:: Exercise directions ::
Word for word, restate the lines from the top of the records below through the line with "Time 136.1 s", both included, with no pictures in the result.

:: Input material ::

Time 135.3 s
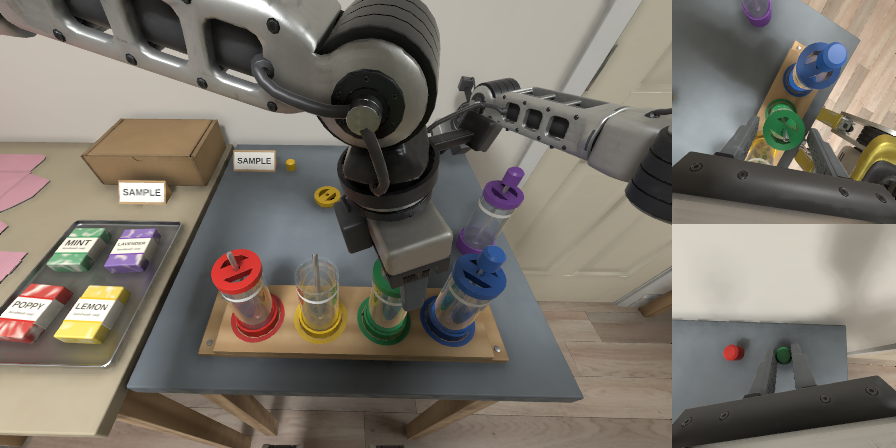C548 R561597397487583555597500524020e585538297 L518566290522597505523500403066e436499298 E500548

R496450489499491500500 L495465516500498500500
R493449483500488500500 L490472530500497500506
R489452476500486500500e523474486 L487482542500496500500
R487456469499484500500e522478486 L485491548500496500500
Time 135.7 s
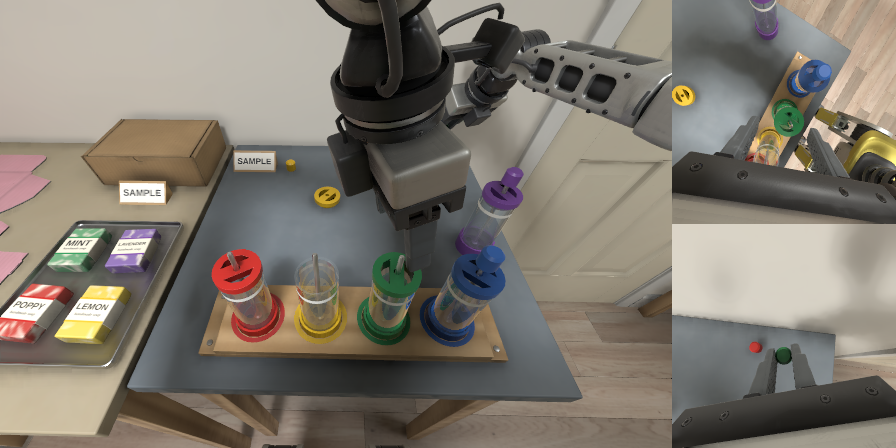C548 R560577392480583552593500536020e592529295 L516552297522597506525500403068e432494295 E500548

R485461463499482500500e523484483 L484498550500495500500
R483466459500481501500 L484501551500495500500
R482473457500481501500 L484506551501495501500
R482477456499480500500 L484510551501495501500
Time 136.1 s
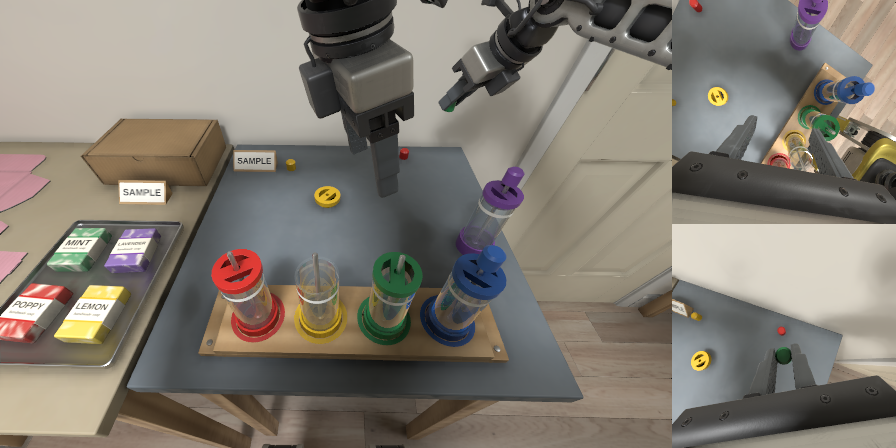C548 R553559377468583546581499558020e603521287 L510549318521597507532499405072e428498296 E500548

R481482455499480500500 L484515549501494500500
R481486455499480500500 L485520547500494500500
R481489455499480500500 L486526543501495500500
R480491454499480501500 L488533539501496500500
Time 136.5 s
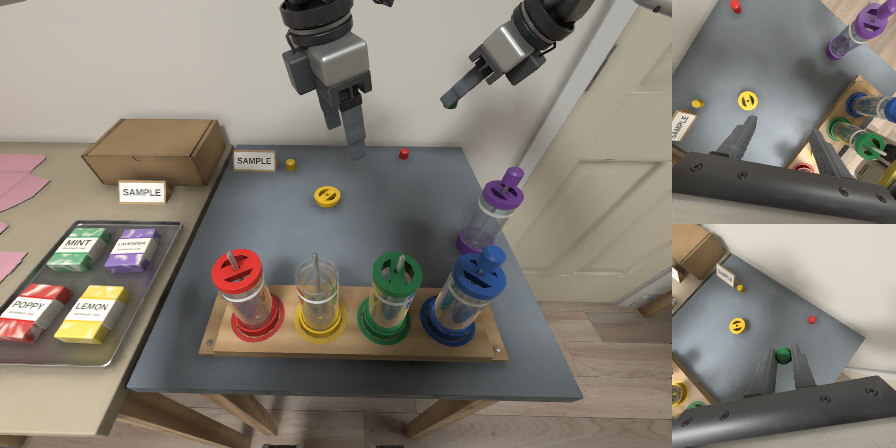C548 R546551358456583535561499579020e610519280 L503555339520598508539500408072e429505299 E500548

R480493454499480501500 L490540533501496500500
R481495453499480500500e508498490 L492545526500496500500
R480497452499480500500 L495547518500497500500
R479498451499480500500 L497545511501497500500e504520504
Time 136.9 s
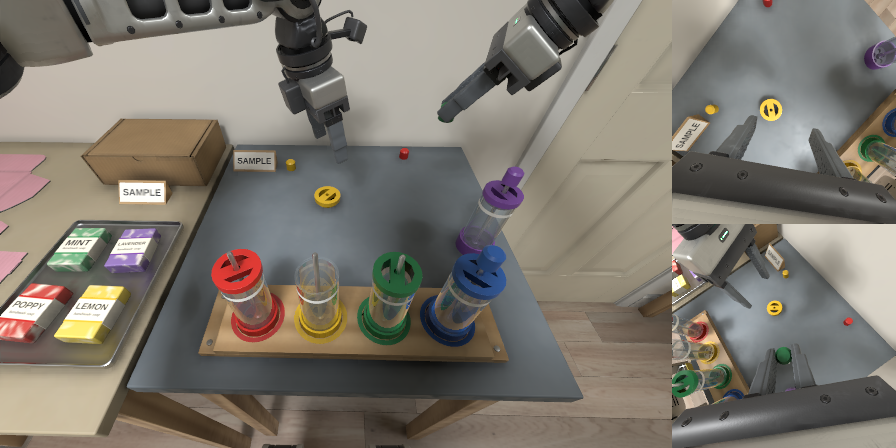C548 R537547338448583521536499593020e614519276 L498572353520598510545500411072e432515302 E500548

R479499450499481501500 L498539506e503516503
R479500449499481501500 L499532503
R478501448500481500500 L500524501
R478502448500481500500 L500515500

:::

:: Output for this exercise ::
Time 135.3 s
C548 R561597397487583555597500524020e585538297 L518566290522597505523500403066e436499298 E500548

R496450489499491500500 L495465516500498500500
R493449483500488500500 L490472530500497500506
R489452476500486500500e523474486 L487482542500496500500
R487456469499484500500e522478486 L485491548500496500500
Time 135.7 s
C548 R560577392480583552593500536020e592529295 L516552297522597506525500403068e432494295 E500548

R485461463499482500500e523484483 L484498550500495500500
R483466459500481501500 L484501551500495500500
R482473457500481501500 L484506551501495501500
R482477456499480500500 L484510551501495501500
Time 136.1 s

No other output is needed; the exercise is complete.